Lawformer
xcjthuLAWFORMER
Introduction
This repository provides the source code and checkpoints for the paper "Lawformer: A Pre-trained Language Model for Chinese Legal Long Documents". The checkpoint can be downloaded from the Hugging Face model hub or here.
Architecture
Lawformer is based on the Longformer architecture, specifically designed to handle long documents in the legal domain. It leverages the capabilities of transformers and is implemented using PyTorch.
Training
The training details are not explicitly provided in the README. However, it is based on a pre-trained transformer model tailored to handle Chinese legal documents, likely involving fine-tuning on relevant datasets.
Guide: Running Locally
-
Install Transformers Library: Ensure you have the
transformers
library installed. You can do this via pip:pip install transformers
-
Load the Model and Tokenizer:
from transformers import AutoModel, AutoTokenizer tokenizer = AutoTokenizer.from_pretrained("hfl/chinese-roberta-wwm-ext") model = AutoModel.from_pretrained("xcjthu/Lawformer")
-
Prepare Inputs and Run the Model:
inputs = tokenizer("任某提起诉讼,请求判令解除婚姻关系并对夫妻共同财产进行分割。

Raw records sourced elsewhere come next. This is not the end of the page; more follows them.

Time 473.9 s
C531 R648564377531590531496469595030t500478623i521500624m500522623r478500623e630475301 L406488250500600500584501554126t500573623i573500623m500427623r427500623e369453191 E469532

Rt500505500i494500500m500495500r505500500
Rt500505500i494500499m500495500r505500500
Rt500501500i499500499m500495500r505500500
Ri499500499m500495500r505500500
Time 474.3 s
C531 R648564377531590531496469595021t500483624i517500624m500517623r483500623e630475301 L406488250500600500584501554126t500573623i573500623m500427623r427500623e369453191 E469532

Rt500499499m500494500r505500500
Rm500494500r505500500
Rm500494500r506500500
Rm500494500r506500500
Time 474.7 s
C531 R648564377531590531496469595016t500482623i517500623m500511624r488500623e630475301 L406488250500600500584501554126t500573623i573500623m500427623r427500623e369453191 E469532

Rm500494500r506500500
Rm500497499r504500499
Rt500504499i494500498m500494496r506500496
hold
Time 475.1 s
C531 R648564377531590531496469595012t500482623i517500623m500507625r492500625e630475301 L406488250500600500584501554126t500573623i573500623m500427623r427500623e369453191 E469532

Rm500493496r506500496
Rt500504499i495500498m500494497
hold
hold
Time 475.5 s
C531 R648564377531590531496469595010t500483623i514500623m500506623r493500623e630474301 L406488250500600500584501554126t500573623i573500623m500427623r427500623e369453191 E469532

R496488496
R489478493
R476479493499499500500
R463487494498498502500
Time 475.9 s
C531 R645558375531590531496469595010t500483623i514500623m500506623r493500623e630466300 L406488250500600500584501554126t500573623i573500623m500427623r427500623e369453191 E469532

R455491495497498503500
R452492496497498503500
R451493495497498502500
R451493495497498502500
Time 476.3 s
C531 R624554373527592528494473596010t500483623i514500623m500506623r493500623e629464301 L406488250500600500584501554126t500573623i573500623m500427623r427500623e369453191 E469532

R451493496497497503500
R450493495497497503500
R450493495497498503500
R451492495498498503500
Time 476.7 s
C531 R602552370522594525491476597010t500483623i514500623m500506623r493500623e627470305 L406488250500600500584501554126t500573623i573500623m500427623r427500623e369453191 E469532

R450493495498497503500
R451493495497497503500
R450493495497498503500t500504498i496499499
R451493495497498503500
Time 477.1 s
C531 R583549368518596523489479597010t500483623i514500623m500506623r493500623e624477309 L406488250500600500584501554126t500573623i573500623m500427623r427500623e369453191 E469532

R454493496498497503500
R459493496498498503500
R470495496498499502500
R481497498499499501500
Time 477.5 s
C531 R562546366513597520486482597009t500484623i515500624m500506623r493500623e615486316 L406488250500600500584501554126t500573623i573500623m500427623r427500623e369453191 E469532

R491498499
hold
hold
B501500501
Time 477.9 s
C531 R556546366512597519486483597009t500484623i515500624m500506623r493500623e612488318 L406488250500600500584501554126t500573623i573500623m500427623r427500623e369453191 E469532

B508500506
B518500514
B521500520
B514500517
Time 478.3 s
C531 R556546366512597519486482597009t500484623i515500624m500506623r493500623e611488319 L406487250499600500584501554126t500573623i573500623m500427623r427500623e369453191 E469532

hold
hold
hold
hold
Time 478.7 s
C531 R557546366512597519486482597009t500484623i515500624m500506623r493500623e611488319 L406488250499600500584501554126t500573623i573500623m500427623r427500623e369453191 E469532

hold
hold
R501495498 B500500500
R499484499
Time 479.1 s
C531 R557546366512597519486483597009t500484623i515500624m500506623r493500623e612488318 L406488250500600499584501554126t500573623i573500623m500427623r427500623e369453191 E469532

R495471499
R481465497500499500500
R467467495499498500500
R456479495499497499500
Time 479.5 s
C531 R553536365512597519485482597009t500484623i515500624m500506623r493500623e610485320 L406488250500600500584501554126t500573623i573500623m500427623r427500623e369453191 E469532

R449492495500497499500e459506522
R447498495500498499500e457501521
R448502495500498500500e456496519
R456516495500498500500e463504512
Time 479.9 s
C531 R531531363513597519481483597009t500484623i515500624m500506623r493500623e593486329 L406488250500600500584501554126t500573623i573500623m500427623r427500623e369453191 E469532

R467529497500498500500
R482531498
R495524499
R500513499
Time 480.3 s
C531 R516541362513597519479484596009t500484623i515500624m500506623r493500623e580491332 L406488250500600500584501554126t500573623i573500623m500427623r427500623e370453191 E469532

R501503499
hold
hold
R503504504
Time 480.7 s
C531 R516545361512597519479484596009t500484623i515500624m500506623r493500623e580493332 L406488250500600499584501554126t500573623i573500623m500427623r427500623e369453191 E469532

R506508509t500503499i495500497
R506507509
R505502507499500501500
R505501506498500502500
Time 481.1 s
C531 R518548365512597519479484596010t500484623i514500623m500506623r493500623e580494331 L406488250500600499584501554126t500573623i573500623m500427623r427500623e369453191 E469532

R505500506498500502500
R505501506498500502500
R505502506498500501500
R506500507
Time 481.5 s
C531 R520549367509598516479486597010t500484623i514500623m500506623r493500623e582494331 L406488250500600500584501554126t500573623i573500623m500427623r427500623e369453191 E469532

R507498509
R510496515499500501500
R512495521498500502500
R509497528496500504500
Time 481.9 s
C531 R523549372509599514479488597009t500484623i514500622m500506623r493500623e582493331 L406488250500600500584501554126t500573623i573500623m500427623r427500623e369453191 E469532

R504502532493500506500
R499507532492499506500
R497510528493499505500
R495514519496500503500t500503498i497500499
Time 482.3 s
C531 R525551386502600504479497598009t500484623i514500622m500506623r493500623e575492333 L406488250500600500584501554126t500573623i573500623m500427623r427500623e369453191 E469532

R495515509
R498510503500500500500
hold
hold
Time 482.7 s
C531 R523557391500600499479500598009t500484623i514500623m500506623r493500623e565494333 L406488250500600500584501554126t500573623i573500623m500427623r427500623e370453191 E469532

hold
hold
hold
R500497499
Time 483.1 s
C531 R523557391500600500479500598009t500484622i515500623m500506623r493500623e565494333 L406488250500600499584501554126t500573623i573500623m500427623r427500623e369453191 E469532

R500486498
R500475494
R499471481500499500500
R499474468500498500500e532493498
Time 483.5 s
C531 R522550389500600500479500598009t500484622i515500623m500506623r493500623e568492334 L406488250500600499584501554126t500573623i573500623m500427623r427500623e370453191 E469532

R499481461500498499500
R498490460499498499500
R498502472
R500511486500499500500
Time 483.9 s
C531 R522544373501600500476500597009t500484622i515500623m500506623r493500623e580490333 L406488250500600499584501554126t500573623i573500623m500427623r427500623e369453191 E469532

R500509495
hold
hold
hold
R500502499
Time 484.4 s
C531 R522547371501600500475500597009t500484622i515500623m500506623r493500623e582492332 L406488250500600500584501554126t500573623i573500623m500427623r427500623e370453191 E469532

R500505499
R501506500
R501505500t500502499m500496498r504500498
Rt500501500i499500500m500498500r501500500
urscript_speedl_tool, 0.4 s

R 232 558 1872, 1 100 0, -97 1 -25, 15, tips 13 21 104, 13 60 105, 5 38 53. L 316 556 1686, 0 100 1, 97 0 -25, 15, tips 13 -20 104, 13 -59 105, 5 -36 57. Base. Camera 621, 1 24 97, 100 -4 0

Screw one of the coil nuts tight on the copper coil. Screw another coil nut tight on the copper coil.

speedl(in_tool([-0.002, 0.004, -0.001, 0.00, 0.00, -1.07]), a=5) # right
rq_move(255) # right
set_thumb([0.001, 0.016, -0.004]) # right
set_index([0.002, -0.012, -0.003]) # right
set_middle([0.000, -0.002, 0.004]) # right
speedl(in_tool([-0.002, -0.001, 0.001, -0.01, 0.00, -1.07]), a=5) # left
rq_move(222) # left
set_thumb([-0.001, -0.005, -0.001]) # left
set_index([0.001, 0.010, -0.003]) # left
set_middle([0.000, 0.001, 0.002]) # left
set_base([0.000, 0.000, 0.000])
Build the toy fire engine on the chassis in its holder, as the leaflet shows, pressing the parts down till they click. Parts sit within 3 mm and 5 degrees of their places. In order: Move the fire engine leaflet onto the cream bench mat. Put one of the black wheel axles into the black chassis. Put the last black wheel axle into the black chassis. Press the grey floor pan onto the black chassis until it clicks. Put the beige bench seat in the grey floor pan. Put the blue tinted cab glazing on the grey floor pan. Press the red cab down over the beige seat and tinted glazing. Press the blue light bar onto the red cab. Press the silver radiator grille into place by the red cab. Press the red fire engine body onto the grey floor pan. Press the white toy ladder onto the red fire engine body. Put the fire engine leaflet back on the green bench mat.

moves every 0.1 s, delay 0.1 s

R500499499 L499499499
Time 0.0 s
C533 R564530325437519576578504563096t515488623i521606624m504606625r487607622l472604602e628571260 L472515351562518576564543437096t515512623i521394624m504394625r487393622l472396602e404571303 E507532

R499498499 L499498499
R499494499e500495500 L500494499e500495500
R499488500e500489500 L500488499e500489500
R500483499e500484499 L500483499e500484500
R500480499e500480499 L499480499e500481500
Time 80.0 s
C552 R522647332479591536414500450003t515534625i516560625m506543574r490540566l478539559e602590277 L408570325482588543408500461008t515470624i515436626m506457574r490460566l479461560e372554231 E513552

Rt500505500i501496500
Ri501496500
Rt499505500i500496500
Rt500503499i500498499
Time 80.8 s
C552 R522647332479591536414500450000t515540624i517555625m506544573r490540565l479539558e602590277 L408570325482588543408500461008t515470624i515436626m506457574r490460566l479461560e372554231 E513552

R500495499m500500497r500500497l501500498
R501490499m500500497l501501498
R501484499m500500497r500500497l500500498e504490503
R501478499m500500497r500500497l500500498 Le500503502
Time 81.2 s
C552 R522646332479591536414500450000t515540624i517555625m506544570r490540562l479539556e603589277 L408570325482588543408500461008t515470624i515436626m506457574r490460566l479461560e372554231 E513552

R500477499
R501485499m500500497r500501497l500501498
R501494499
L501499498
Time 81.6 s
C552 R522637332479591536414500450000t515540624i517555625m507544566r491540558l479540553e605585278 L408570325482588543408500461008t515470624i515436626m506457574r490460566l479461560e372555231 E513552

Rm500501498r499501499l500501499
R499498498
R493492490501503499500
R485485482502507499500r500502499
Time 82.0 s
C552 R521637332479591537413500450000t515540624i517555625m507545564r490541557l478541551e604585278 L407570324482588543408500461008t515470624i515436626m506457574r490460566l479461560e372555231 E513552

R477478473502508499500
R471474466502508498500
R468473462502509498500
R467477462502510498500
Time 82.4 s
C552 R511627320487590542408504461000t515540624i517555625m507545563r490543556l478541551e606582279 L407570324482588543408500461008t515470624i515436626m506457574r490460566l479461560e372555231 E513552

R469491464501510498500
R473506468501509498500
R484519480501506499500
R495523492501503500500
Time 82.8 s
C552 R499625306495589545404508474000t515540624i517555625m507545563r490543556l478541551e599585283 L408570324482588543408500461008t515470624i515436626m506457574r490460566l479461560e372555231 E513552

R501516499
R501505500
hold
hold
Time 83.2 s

", return_tensors="pt") outputs = model(**inputs)
-
Consider using Cloud GPUs: For improved performance and handling large datasets, consider using cloud GPUs from providers like AWS, Google Cloud, or Azure.
License
The specific license under which Lawformer is released is not mentioned in the README. Please refer to the repository or contact the authors for licensing information.